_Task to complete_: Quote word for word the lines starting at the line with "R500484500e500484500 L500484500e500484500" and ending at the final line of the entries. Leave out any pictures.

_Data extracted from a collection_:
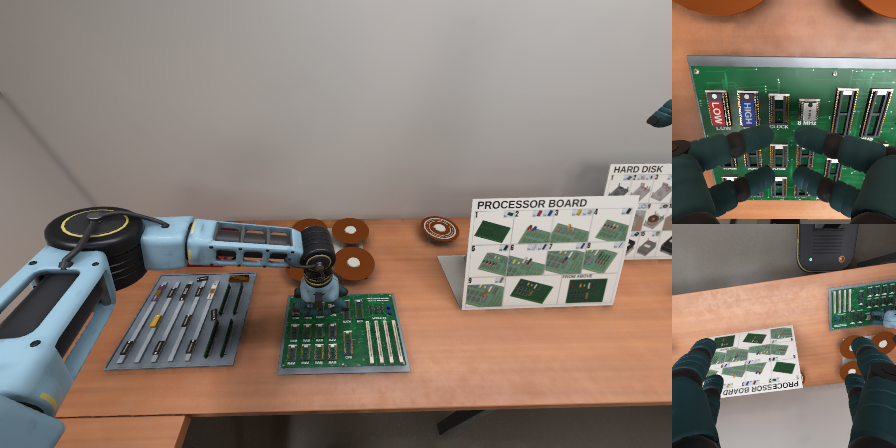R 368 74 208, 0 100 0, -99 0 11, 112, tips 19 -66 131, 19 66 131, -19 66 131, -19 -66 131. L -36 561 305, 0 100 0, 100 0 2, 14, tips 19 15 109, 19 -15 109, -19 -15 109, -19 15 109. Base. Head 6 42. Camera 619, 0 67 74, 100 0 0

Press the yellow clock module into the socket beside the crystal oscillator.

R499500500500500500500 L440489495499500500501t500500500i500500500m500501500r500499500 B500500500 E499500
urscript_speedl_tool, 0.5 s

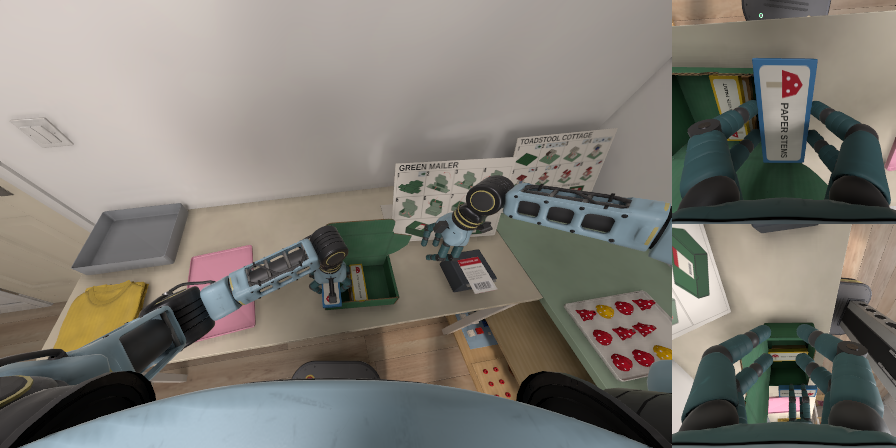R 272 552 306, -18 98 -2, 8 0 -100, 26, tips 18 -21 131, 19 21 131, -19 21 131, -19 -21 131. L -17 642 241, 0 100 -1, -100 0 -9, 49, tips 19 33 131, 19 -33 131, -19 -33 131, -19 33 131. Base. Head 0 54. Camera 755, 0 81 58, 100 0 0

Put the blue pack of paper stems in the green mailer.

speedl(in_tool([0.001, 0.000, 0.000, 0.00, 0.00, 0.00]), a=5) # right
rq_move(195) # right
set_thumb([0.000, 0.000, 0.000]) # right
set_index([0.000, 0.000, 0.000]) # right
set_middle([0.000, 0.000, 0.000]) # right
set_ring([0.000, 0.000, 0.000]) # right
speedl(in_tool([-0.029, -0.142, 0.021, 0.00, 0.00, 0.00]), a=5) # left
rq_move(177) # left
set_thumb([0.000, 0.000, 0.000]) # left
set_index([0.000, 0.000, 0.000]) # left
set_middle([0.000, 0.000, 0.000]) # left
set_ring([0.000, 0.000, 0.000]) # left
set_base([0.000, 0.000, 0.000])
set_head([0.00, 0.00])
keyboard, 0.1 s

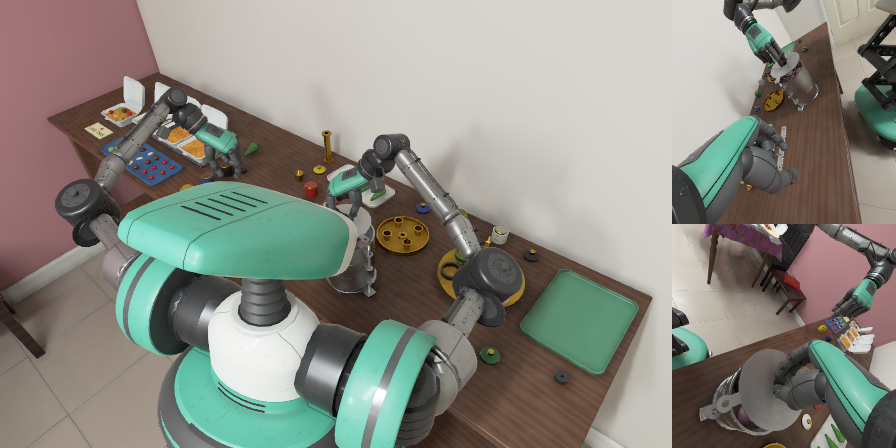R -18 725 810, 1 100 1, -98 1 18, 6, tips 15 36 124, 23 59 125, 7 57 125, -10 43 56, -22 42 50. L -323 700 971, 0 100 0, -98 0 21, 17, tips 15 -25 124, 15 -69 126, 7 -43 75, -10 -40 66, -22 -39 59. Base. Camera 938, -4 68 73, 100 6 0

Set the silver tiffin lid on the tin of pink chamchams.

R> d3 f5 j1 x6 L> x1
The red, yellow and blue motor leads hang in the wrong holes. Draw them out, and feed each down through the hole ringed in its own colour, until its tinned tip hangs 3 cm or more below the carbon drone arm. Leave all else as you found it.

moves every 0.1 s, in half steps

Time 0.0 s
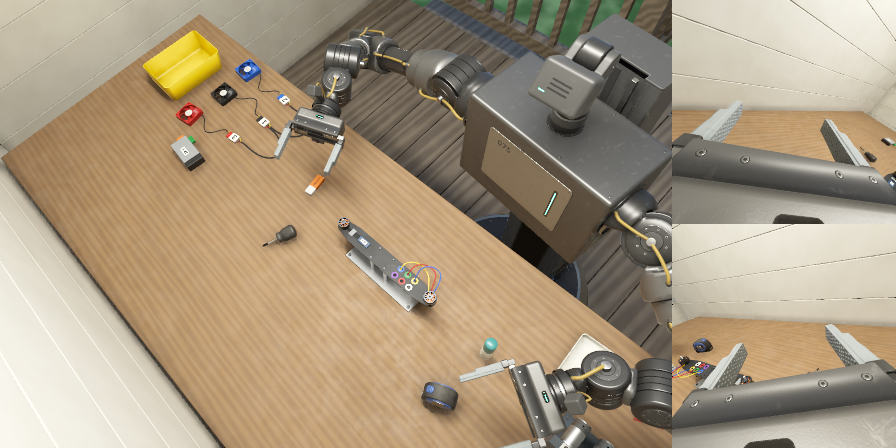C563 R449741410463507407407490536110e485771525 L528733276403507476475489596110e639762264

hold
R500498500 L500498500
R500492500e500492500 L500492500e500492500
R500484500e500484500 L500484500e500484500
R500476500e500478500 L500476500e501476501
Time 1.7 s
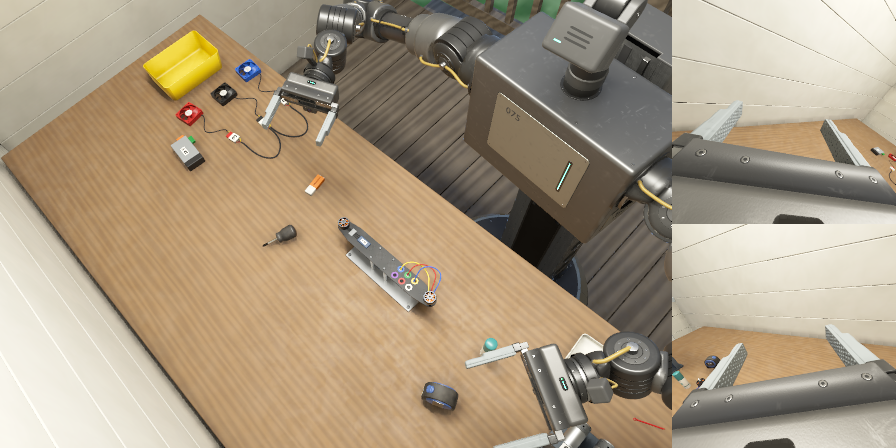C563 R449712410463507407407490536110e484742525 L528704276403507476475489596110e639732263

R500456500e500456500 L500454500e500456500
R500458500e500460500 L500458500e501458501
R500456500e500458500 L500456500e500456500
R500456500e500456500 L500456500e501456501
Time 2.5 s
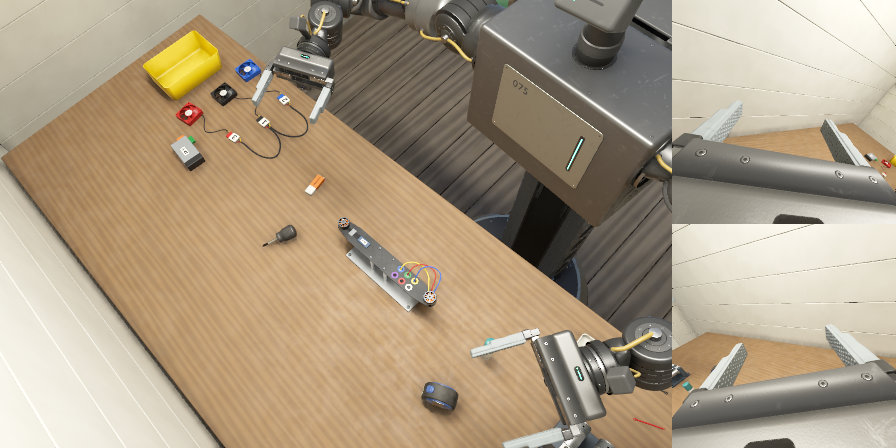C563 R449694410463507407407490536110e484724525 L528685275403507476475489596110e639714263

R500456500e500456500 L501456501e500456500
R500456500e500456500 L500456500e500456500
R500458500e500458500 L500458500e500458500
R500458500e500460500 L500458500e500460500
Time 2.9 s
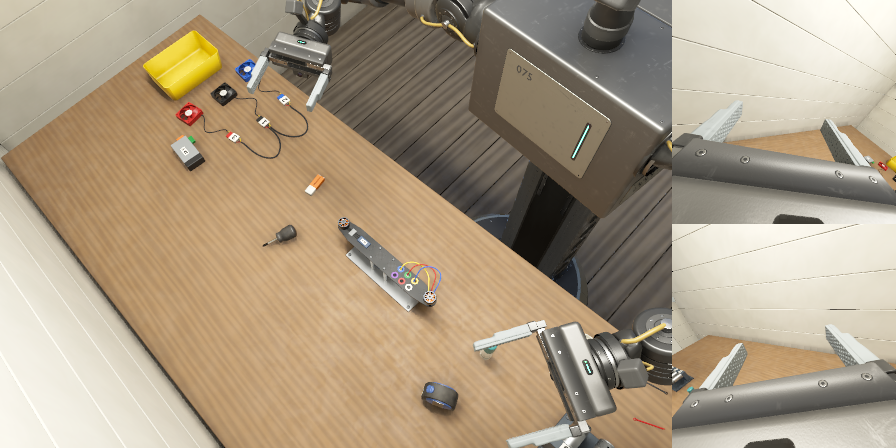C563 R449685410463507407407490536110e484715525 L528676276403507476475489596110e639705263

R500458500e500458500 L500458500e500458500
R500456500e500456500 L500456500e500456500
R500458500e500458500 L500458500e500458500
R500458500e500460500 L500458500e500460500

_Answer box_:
R500484500e500484500 L500484500e500484500
R500476500e500478500 L500476500e501476501
Time 1.7 s
C563 R449712410463507407407490536110e484742525 L528704276403507476475489596110e639732263

R500456500e500456500 L500454500e500456500
R500458500e500460500 L500458500e501458501
R500456500e500458500 L500456500e500456500
R500456500e500456500 L500456500e501456501
Time 2.5 s
C563 R449694410463507407407490536110e484724525 L528685275403507476475489596110e639714263

R500456500e500456500 L501456501e500456500
R500456500e500456500 L500456500e500456500
R500458500e500458500 L500458500e500458500
R500458500e500460500 L500458500e500460500
Time 2.9 s
C563 R449685410463507407407490536110e484715525 L528676276403507476475489596110e639705263

R500458500e500458500 L500458500e500458500
R500456500e500456500 L500456500e500456500
R500458500e500458500 L500458500e500458500
R500458500e500460500 L500458500e500460500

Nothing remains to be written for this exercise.